Handling Long Conversations with Context Management

I am building out a chatbot that needs contextual awareness of the current conversation as well as history since the conversation started.
To do this I am employing a hybrid approach of last N messages + vector based retrieval on Q/A pairs that would be relevant from the same conversation.

When a message is received I classify the intent of the message to route it into one of 5 main buckets to be handled. This all works fine, but in extended conversation, the user can choose to change the intent of their question at any point. Should I be feeding in the entire conversation to the classification function at each new message to determine the new intent? Or should I be building out an assessment that determines whether each new message is related to the past session or part of a new session that handles this distinction before I determine the intent?

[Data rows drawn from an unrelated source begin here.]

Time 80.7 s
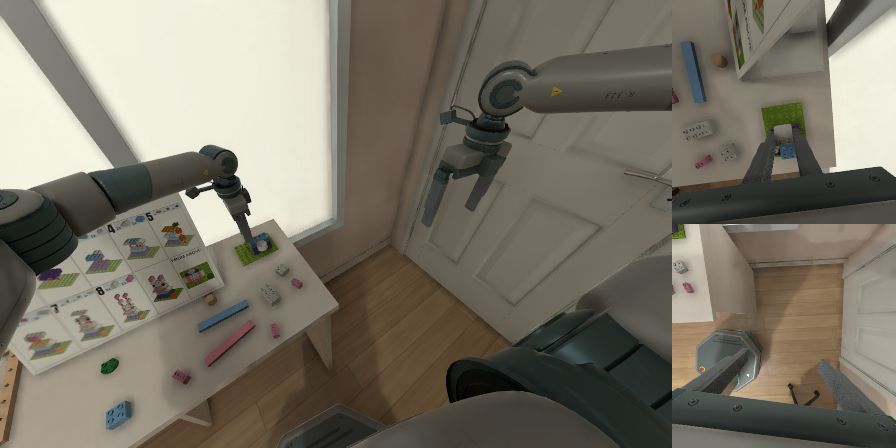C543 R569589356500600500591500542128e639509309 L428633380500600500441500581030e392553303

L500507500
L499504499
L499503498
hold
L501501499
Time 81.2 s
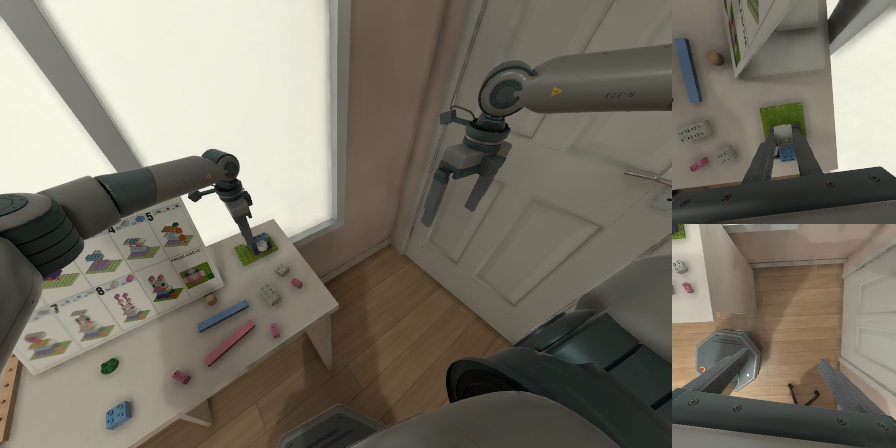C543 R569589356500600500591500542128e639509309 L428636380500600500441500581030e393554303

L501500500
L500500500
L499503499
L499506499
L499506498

Additionally, is there a best practice for using the API to query the user until sufficient information is available to complete a function call / is deemed sufficient by your system?

user message > classifier > handler
user message + previous q/a > classifier > handler
user message > new session or existing session relevance > classifier > handler

1 Like

My advice would be:

  1. Know your users. Learn what they want, and build that.
  2. Simply offering the user the choice to create a new chat/thread/session should be enough. Then just run RAG on the messages within that conversation.

Thats not within the parameters of my project, this should all be done automatically without user input. By chatbot I literally mean a bot that responds to user messages via chat in a single thread i.e. in a iMessage conversation.

I think what sps was trying to say was, why are you managing threads for the user?

That is perhaps what is perplexing me when I look at this at least. It should also be known that if you do this automatically, a user may not realize they changed their intent, and suddenly context has been swapped around, and then they become either frustrated or confused. Or both. And when the user doesn’t understand what is going on, they will definitely express their discontent. It will also make it nearly impossible to troubleshoot when there’s a mismatch or misinterpretation / misunderstanding.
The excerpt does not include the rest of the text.